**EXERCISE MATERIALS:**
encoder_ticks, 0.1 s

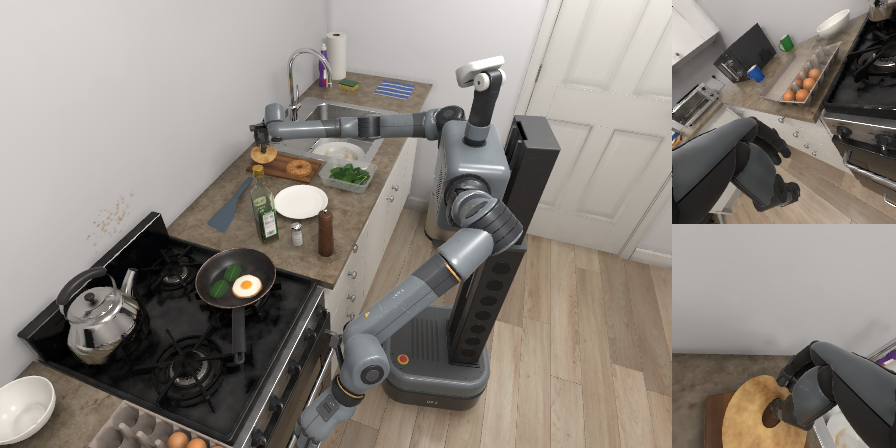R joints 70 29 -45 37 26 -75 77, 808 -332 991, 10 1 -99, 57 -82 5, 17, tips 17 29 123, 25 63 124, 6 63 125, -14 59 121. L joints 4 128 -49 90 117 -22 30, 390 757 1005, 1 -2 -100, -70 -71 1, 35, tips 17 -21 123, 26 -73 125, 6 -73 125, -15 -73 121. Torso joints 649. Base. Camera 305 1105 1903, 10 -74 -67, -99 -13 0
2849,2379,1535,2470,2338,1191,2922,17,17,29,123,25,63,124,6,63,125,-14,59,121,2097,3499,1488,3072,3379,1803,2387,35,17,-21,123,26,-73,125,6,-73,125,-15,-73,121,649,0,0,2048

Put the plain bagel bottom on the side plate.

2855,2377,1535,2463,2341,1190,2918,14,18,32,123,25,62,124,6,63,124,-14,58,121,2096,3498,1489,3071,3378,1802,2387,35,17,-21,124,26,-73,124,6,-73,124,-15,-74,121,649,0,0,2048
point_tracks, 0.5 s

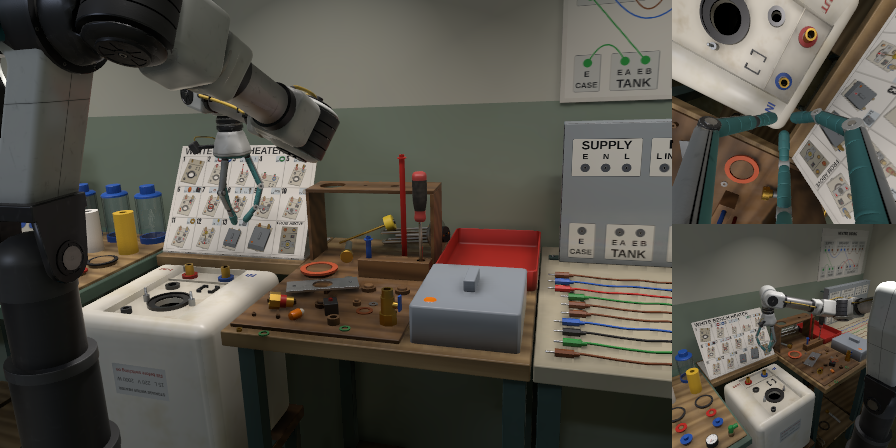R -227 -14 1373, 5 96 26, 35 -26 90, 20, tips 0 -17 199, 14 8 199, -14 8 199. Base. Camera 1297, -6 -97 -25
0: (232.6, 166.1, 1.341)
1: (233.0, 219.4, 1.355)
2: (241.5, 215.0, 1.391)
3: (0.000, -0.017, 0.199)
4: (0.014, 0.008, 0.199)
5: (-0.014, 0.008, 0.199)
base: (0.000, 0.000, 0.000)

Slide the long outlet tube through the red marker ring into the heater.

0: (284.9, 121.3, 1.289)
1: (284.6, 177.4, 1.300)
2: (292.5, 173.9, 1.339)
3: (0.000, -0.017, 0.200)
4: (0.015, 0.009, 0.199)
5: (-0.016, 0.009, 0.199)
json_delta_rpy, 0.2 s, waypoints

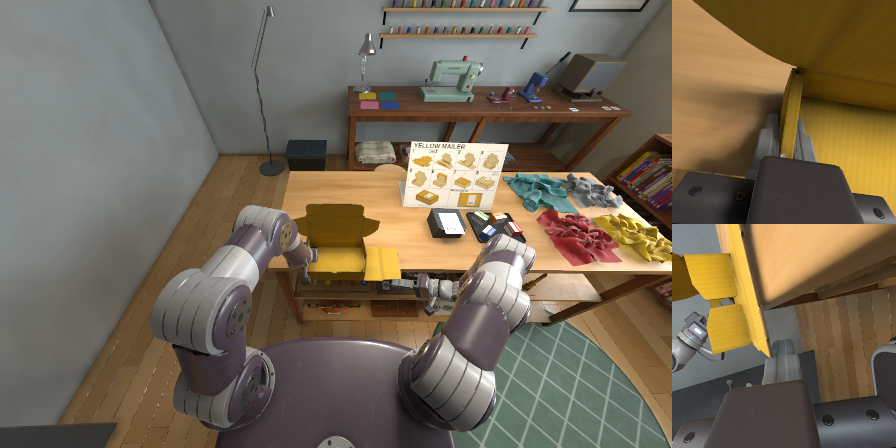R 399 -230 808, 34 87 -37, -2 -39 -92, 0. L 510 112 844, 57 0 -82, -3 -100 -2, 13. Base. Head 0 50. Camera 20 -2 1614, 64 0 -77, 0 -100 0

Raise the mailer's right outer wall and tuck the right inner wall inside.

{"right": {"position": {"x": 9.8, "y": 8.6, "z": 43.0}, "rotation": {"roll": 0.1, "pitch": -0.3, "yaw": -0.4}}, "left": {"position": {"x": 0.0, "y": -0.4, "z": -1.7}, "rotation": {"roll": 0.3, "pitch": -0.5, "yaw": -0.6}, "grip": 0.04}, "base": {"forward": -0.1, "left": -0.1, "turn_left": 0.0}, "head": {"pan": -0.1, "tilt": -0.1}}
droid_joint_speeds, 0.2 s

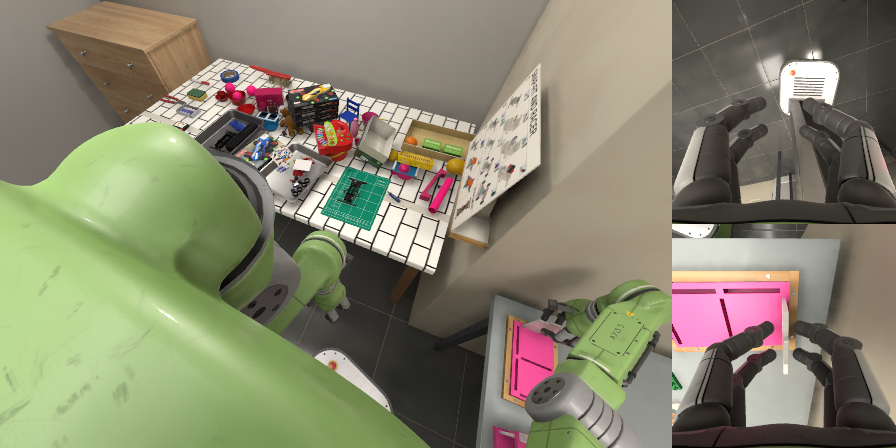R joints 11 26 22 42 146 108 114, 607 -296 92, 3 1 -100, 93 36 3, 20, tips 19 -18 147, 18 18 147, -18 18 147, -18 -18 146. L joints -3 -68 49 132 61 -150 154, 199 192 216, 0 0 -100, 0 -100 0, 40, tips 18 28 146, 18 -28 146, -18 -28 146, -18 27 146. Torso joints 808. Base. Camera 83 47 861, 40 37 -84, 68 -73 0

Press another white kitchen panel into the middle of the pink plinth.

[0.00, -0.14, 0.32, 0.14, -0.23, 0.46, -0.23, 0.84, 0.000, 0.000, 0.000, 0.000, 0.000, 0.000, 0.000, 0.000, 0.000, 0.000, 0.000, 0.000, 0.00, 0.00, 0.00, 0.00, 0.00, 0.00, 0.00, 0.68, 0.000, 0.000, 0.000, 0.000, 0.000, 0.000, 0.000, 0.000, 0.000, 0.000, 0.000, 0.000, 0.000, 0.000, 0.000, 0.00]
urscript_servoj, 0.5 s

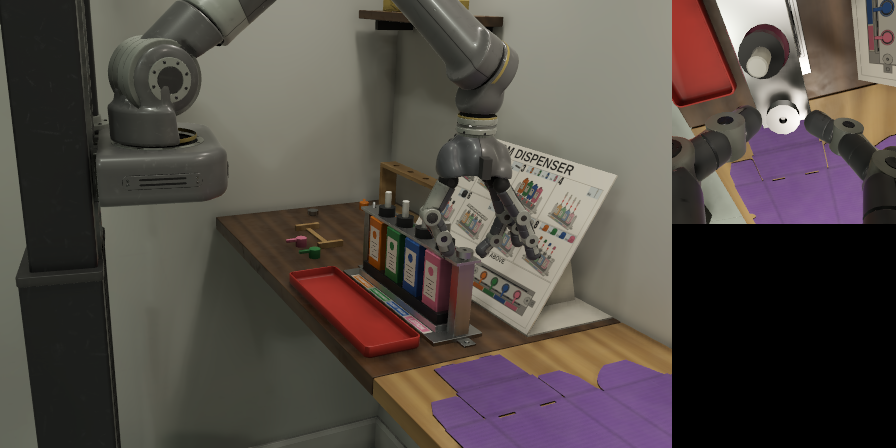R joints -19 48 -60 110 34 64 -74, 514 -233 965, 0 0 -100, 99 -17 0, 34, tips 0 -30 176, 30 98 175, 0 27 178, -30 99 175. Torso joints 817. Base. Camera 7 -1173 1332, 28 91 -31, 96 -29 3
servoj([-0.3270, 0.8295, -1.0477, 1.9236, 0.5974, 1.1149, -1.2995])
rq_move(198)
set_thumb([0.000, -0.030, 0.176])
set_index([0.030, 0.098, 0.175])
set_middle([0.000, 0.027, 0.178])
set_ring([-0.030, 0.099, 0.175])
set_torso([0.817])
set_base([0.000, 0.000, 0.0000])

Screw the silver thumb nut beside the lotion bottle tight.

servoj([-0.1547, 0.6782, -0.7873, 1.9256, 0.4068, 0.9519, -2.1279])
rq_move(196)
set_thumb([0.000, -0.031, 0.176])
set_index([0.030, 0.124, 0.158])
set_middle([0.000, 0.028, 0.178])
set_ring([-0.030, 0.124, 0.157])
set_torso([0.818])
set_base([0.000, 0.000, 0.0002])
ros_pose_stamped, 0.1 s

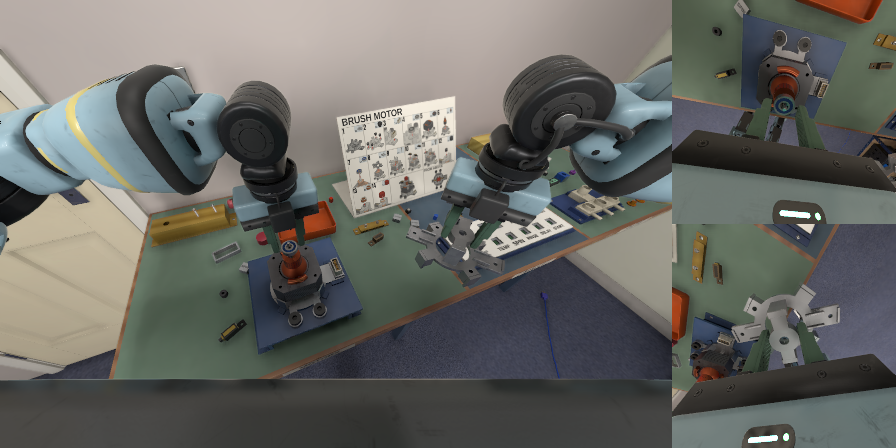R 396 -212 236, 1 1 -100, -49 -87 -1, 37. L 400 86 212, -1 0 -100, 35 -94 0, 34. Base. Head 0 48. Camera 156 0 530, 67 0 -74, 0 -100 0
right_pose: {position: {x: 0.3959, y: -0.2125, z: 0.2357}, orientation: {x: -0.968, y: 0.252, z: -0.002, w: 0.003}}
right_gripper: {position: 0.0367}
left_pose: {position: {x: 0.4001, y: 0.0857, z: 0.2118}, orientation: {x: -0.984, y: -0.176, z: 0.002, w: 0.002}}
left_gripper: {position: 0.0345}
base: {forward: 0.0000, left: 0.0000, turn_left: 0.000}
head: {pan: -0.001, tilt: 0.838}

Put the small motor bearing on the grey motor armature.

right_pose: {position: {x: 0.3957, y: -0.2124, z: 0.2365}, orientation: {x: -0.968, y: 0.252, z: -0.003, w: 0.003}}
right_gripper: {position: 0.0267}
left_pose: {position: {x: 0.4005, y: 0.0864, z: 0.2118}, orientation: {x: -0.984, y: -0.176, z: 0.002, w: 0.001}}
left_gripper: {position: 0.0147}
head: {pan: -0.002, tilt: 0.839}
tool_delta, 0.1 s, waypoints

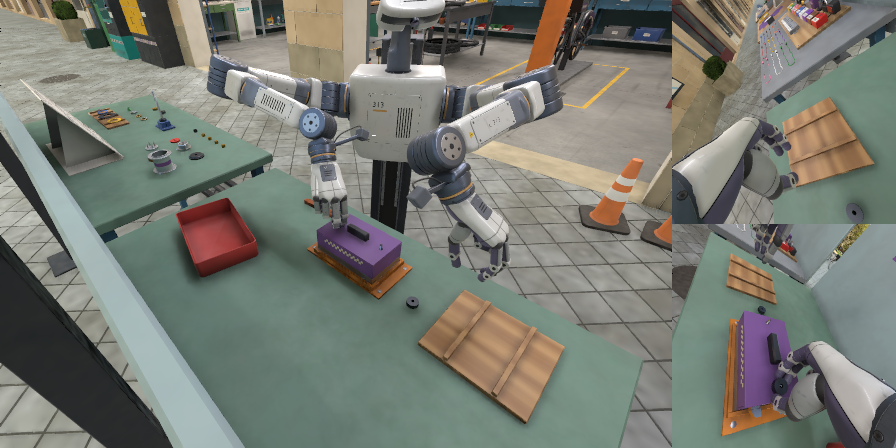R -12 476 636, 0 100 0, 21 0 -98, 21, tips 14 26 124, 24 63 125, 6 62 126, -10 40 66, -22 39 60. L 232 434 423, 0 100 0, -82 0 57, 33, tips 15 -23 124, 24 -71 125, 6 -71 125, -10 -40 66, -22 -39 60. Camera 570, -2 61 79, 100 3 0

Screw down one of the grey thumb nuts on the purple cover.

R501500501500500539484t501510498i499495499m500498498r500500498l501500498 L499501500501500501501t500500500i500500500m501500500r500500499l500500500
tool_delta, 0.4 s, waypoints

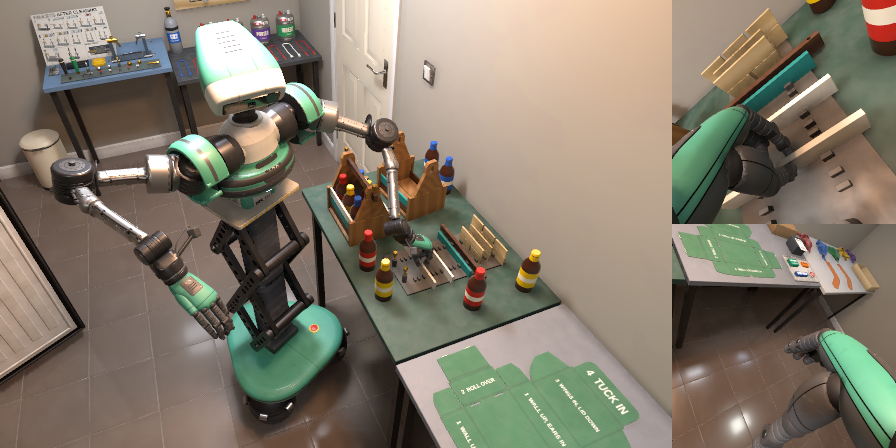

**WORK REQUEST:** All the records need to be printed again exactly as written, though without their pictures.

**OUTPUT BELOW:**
encoder_ticks, 0.1 s

R joints 70 29 -45 37 26 -75 77, 808 -332 991, 10 1 -99, 57 -82 5, 17, tips 17 29 123, 25 63 124, 6 63 125, -14 59 121. L joints 4 128 -49 90 117 -22 30, 390 757 1005, 1 -2 -100, -70 -71 1, 35, tips 17 -21 123, 26 -73 125, 6 -73 125, -15 -73 121. Torso joints 649. Base. Camera 305 1105 1903, 10 -74 -67, -99 -13 0
2849,2379,1535,2470,2338,1191,2922,17,17,29,123,25,63,124,6,63,125,-14,59,121,2097,3499,1488,3072,3379,1803,2387,35,17,-21,123,26,-73,125,6,-73,125,-15,-73,121,649,0,0,2048

Put the plain bagel bottom on the side plate.

2855,2377,1535,2463,2341,1190,2918,14,18,32,123,25,62,124,6,63,124,-14,58,121,2096,3498,1489,3071,3378,1802,2387,35,17,-21,124,26,-73,124,6,-73,124,-15,-74,121,649,0,0,2048
point_tracks, 0.5 s

R -227 -14 1373, 5 96 26, 35 -26 90, 20, tips 0 -17 199, 14 8 199, -14 8 199. Base. Camera 1297, -6 -97 -25
0: (232.6, 166.1, 1.341)
1: (233.0, 219.4, 1.355)
2: (241.5, 215.0, 1.391)
3: (0.000, -0.017, 0.199)
4: (0.014, 0.008, 0.199)
5: (-0.014, 0.008, 0.199)
base: (0.000, 0.000, 0.000)

Slide the long outlet tube through the red marker ring into the heater.

0: (284.9, 121.3, 1.289)
1: (284.6, 177.4, 1.300)
2: (292.5, 173.9, 1.339)
3: (0.000, -0.017, 0.200)
4: (0.015, 0.009, 0.199)
5: (-0.016, 0.009, 0.199)
json_delta_rpy, 0.2 s, waypoints

R 399 -230 808, 34 87 -37, -2 -39 -92, 0. L 510 112 844, 57 0 -82, -3 -100 -2, 13. Base. Head 0 50. Camera 20 -2 1614, 64 0 -77, 0 -100 0

Raise the mailer's right outer wall and tuck the right inner wall inside.

{"right": {"position": {"x": 9.8, "y": 8.6, "z": 43.0}, "rotation": {"roll": 0.1, "pitch": -0.3, "yaw": -0.4}}, "left": {"position": {"x": 0.0, "y": -0.4, "z": -1.7}, "rotation": {"roll": 0.3, "pitch": -0.5, "yaw": -0.6}, "grip": 0.04}, "base": {"forward": -0.1, "left": -0.1, "turn_left": 0.0}, "head": {"pan": -0.1, "tilt": -0.1}}
droid_joint_speeds, 0.2 s

R joints 11 26 22 42 146 108 114, 607 -296 92, 3 1 -100, 93 36 3, 20, tips 19 -18 147, 18 18 147, -18 18 147, -18 -18 146. L joints -3 -68 49 132 61 -150 154, 199 192 216, 0 0 -100, 0 -100 0, 40, tips 18 28 146, 18 -28 146, -18 -28 146, -18 27 146. Torso joints 808. Base. Camera 83 47 861, 40 37 -84, 68 -73 0

Press another white kitchen panel into the middle of the pink plinth.

[0.00, -0.14, 0.32, 0.14, -0.23, 0.46, -0.23, 0.84, 0.000, 0.000, 0.000, 0.000, 0.000, 0.000, 0.000, 0.000, 0.000, 0.000, 0.000, 0.000, 0.00, 0.00, 0.00, 0.00, 0.00, 0.00, 0.00, 0.68, 0.000, 0.000, 0.000, 0.000, 0.000, 0.000, 0.000, 0.000, 0.000, 0.000, 0.000, 0.000, 0.000, 0.000, 0.000, 0.00]
urscript_servoj, 0.5 s

R joints -19 48 -60 110 34 64 -74, 514 -233 965, 0 0 -100, 99 -17 0, 34, tips 0 -30 176, 30 98 175, 0 27 178, -30 99 175. Torso joints 817. Base. Camera 7 -1173 1332, 28 91 -31, 96 -29 3
servoj([-0.3270, 0.8295, -1.0477, 1.9236, 0.5974, 1.1149, -1.2995])
rq_move(198)
set_thumb([0.000, -0.030, 0.176])
set_index([0.030, 0.098, 0.175])
set_middle([0.000, 0.027, 0.178])
set_ring([-0.030, 0.099, 0.175])
set_torso([0.817])
set_base([0.000, 0.000, 0.0000])

Screw the silver thumb nut beside the lotion bottle tight.

servoj([-0.1547, 0.6782, -0.7873, 1.9256, 0.4068, 0.9519, -2.1279])
rq_move(196)
set_thumb([0.000, -0.031, 0.176])
set_index([0.030, 0.124, 0.158])
set_middle([0.000, 0.028, 0.178])
set_ring([-0.030, 0.124, 0.157])
set_torso([0.818])
set_base([0.000, 0.000, 0.0002])
ros_pose_stamped, 0.1 s

R 396 -212 236, 1 1 -100, -49 -87 -1, 37. L 400 86 212, -1 0 -100, 35 -94 0, 34. Base. Head 0 48. Camera 156 0 530, 67 0 -74, 0 -100 0
right_pose: {position: {x: 0.3959, y: -0.2125, z: 0.2357}, orientation: {x: -0.968, y: 0.252, z: -0.002, w: 0.003}}
right_gripper: {position: 0.0367}
left_pose: {position: {x: 0.4001, y: 0.0857, z: 0.2118}, orientation: {x: -0.984, y: -0.176, z: 0.002, w: 0.002}}
left_gripper: {position: 0.0345}
base: {forward: 0.0000, left: 0.0000, turn_left: 0.000}
head: {pan: -0.001, tilt: 0.838}

Put the small motor bearing on the grey motor armature.

right_pose: {position: {x: 0.3957, y: -0.2124, z: 0.2365}, orientation: {x: -0.968, y: 0.252, z: -0.003, w: 0.003}}
right_gripper: {position: 0.0267}
left_pose: {position: {x: 0.4005, y: 0.0864, z: 0.2118}, orientation: {x: -0.984, y: -0.176, z: 0.002, w: 0.001}}
left_gripper: {position: 0.0147}
head: {pan: -0.002, tilt: 0.839}
tool_delta, 0.1 s, waypoints

R -12 476 636, 0 100 0, 21 0 -98, 21, tips 14 26 124, 24 63 125, 6 62 126, -10 40 66, -22 39 60. L 232 434 423, 0 100 0, -82 0 57, 33, tips 15 -23 124, 24 -71 125, 6 -71 125, -10 -40 66, -22 -39 60. Camera 570, -2 61 79, 100 3 0

Screw down one of the grey thumb nuts on the purple cover.

R501500501500500539484t501510498i499495499m500498498r500500498l501500498 L499501500501500501501t500500500i500500500m501500500r500500499l500500500
tool_delta, 0.4 s, waypoints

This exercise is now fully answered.